Cross-Project Flakiness: A Case Study of the OpenStack Ecosystem

Automated regression testing is a cornerstone of modern software development, often contributing directly to code review and Continuous Integration (CI). Yet some tests suffer from flakiness, where their outcomes vary non-deterministically.

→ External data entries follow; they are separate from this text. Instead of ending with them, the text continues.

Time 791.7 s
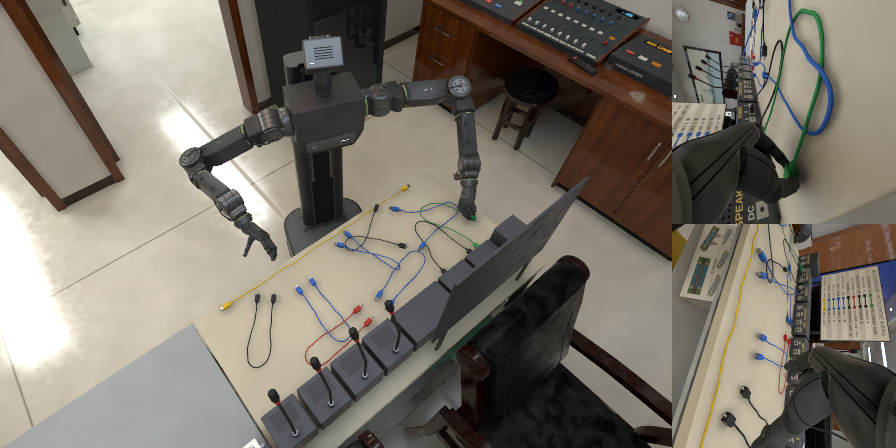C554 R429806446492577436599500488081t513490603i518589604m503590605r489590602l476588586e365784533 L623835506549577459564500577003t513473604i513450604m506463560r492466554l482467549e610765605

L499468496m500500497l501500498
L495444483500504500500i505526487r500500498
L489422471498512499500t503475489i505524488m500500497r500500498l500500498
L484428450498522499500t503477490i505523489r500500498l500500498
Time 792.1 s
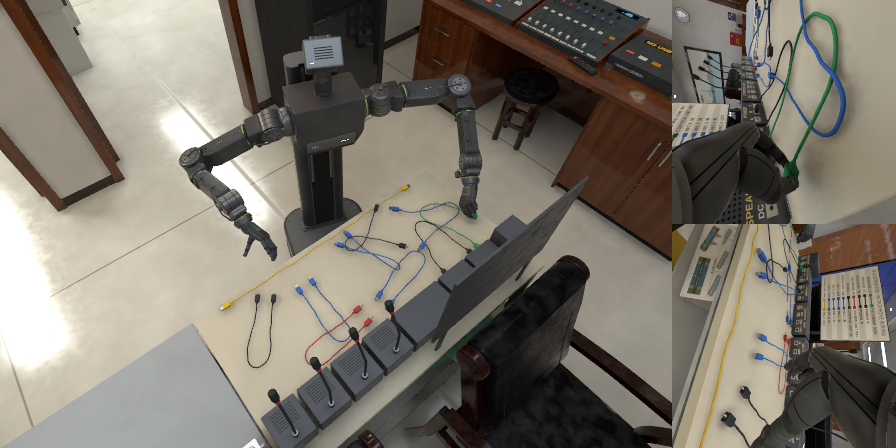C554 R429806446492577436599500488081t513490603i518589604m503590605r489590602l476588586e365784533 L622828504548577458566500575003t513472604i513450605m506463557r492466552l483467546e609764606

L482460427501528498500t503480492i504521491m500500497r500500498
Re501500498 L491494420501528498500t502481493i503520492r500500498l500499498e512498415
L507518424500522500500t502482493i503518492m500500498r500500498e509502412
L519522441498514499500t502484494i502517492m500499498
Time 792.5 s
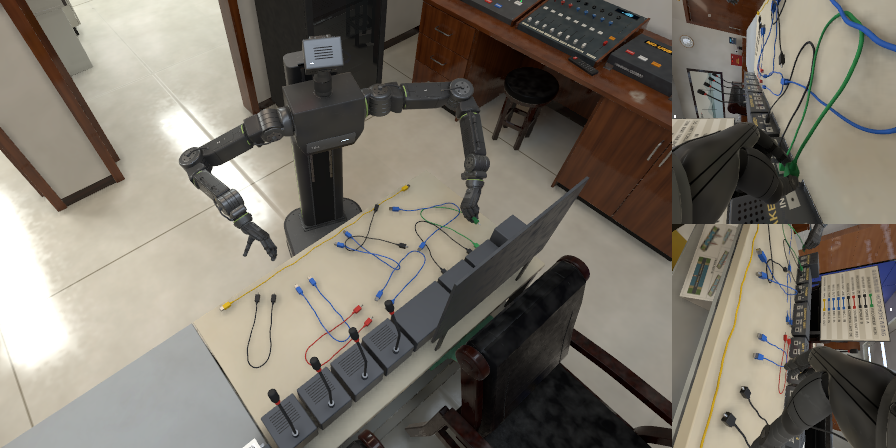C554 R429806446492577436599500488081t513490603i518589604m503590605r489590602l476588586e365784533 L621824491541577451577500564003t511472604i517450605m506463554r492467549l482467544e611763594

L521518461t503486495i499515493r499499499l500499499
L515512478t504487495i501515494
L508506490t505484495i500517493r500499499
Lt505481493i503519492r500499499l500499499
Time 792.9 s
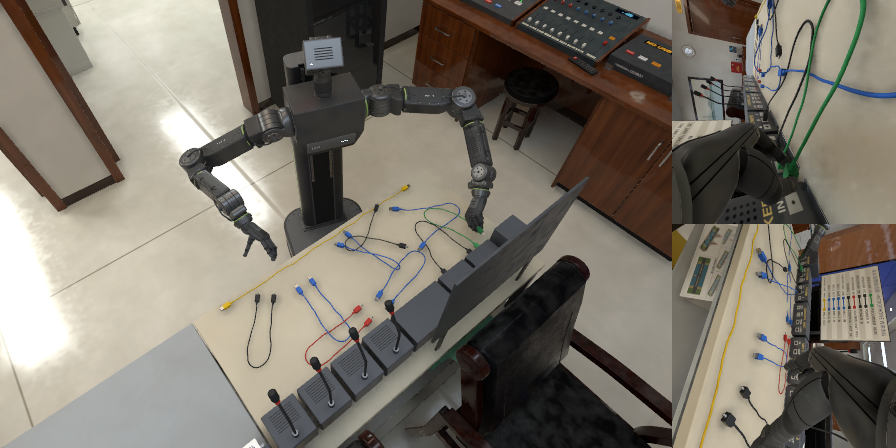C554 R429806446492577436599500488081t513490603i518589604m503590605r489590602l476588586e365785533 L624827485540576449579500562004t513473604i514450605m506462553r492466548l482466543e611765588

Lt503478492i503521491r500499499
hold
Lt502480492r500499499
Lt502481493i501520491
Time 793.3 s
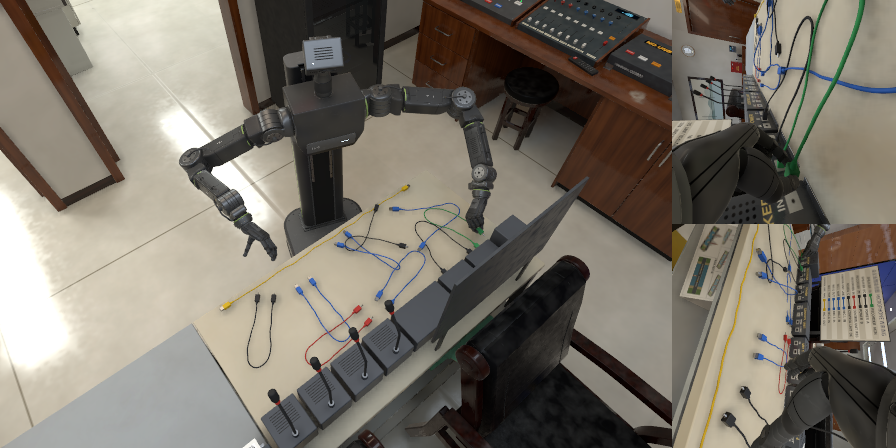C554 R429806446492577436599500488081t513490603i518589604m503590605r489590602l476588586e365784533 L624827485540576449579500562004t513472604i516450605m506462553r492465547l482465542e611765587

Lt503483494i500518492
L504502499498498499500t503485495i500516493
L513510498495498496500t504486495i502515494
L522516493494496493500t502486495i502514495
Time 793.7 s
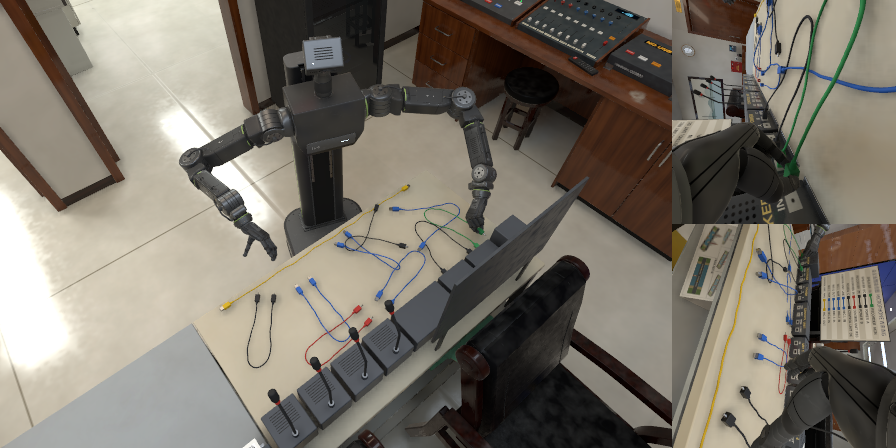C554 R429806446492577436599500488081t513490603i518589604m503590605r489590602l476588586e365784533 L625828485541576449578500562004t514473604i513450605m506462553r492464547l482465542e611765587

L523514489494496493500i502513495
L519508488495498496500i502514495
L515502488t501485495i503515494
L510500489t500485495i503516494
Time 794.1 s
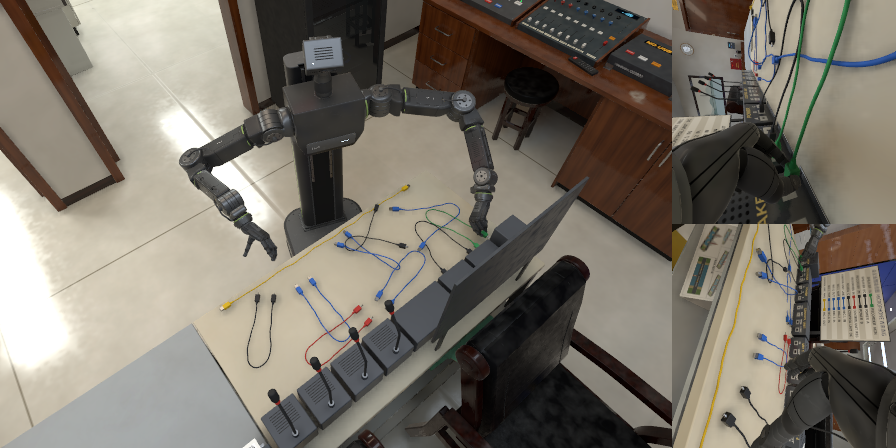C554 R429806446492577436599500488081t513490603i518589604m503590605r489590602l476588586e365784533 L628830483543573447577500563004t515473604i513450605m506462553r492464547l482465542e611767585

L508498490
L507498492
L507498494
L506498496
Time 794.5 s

Flakiness erodes developer trust in test results, wastes computational resources, and undermines CI reliability. While prior research has examined test flakiness within individual projects, its broader ecosystem-wide impact remains largely unexplored. In this paper, we present an empirical study of test flakiness in the OpenStack ecosystem, which focuses on (1) cross-project flakiness, where flaky tests impact multiple projects, and (2) inconsistent flakiness, where a test exhibits flakiness in some projects but remains stable in others. By analyzing 649 OpenStack projects, we identify 1,535 cross-project flaky tests and 1,105 inconsistently flaky tests. We find that cross-project flakiness affects 55% of OpenStack projects and significantly increases both review time and computational costs. Surprisingly, 70% of unit tests exhibit cross-project flakiness, challenging the assumption that unit tests are inherently insulated from issues that span modules like integration and system-level tests. Through qualitative analysis, we observe that race conditions in CI, inconsistent build configurations, and dependency mismatches are the primary causes of inconsistent flakiness. These findings underline the need for better coordination across complex ecosystems, standardized CI configurations, and improved test isolation strategies.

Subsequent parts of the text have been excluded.